Monday, August 5, 2013

For Want of a Nail




There are, as I've surely said before in this blawg, no guarantees in this business.

Juries surprise.  Judges surprise.  God knows witnesses surprise.  And if clients didn't surprise, there wouldn't be clients.  (OK that last isn't exactly true, but you get the idea.)

And so, when Billy Slagle hanged himself in his cell, it was a surprise.  If only he'd known.  If only his lawyers had got hold of him to tell him.   If only they'd learned a little earlier.

Because it turns out that there was a really good chance, not a guarantee (remember, there are no guarantees in this business) but a really good chance of a stay.  And maybe, just maybe, of him getting out down the road.  

We have to go back to Tim McGinty.  He is, if you haven't been paying attention, the Cuyahoga County Prosecutor, the one who asked the Parole Board to recommend that the Governor spare Billy's life and who's office then asked the courts to let Billy be killed.  I don't have any particular knowledge of why he took such seemingly inconsistent positions, but one possibility involves a matter of who had the power to do what.

See, when Billy Slagle was convicted of Aggravated Murder with death specifications, there were several possible sentences.  One, of course, was execution, which is what he got.  The others all contained the possibility - not the promise, perhaps not even the likelihood, but the possibility - of parole.  The most extreme would have required him to serve every day of 30 years in prison before being first eligible for parole.  What wasn't a possibility was LWOP, death in prison.  We didn't add that to out capital sentencing options in Ohio until 1996.

Here's where the legal stuff comes in.  Courts can maybe undo the death sentence, but they can't impose a sentence that wasn't available at the time of the crime.  That means that no court could give Billy Slagle LWOP.  (Given the arcana of Ohio law at the time, it may not even have been possible to construct the functional equivalent of an LWOP sentence, but I haven't tried to work it out in his case, so I'll leave that alone.)

What the courts can't do, in this case, the governor can.  In granting clemency and commuting a sentence, he can basically impose whatever he wants.  LWOP is a gubernatorial option.  And that's what McGinty wanted Governor Kasich to impose.  

So, maybe McGinty's thinking was that he wouldn't favor a judicial resentencing because Billy Slagle deserved, in his mind, LWOP.  I'm guessing, you understand, but it's not unreasonable speculation.

Except, like I say, there are surprises.

On Friday, after the trial court denied Slagle's motion for new trial and after McGinty had opposed granting him a stay and opposed the Supreme Court vacating the death sentence, and after Billy's lawyers had met with him for the day, they got a call from McGinty.  Alan Johnson in the Columbus Dispatch has the story as he apparently got it from Vicki Werneke one of his lawyers.
Werneke said late Friday afternoon, Cuyahoga County Prosecutor Timothy McGinty called [Joe] Wilhelm [another of his lawyers] with a revelation: county prosecutors offered Slagle a plea deal at his original trial 26 years ago.
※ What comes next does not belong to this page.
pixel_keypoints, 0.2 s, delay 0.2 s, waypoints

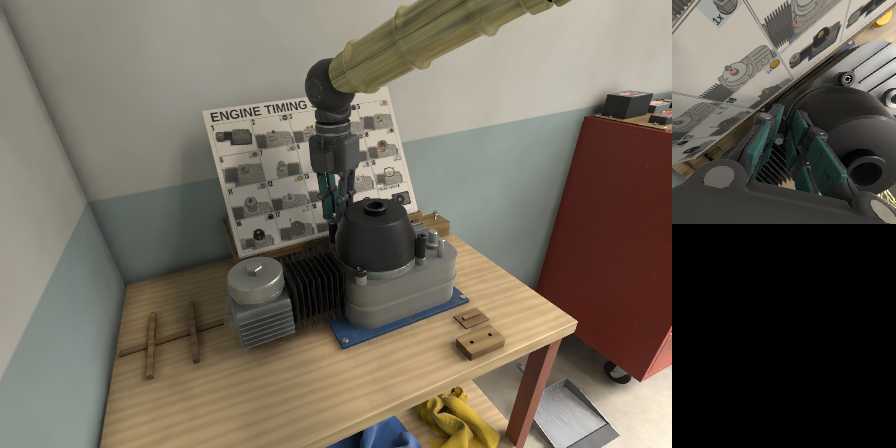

He would serve 30 years and be eligible for parole. 
That's not really all that surprising.  Even in capital cases, plea offers are common - historically that's been especially true in Cuyahoga County.  But, and here's the thing, back then, back when he could have taken the deal and gotten that life sentence with parole eligibility after 30 years, back then, Billy Slagle's lawyers didn't tell him.

Which was horribly improper.  And in light of Missouri v. Frye, a recent decision by the U.S. Supreme Court, is a credible basis for Billy to get back into court and even now, after 26 years, accept the deal.

As Ron Popeil would say, That's not all.

McGinty agreed not to oppose a stay so that Slagle's team could litigate the question.

Except it was the weekend.  They were going to file the motion for stay this morning.  They'd talk to Billy today.

But you know, there are no guarantees in this business.  

Billy Slagle, who appeared fine when his lawyers left him on Friday, hanged himself in his cell early Sunday morning.  He was 44 years old.  He'd spent 26 years in prison.  He might have been eligible for parole in 4 more years.  He almost surely wouldn't have gotten it then.  But down the road?  In another 10? or 15?  or 20?  

One wonders where the irony ends and the tragedy begins.


2 comments:

  1. Thanks for this as I don't expect these details to be found in any media reports. Doesn't this make a mockery of ODRCs system of putting the men into isolation for the last 30 days before their execution date, which came into effect after Larry Reynolds' unsuccessful suicide attempt? 30 days of isolation is an awfully long time to be thinking about how to cheat the executioner.

    ReplyDelete
  2. Great post, It's hard to believe that nobody suspected that he might have wanted to kill himself. It's truly horrible when someone commits suicide.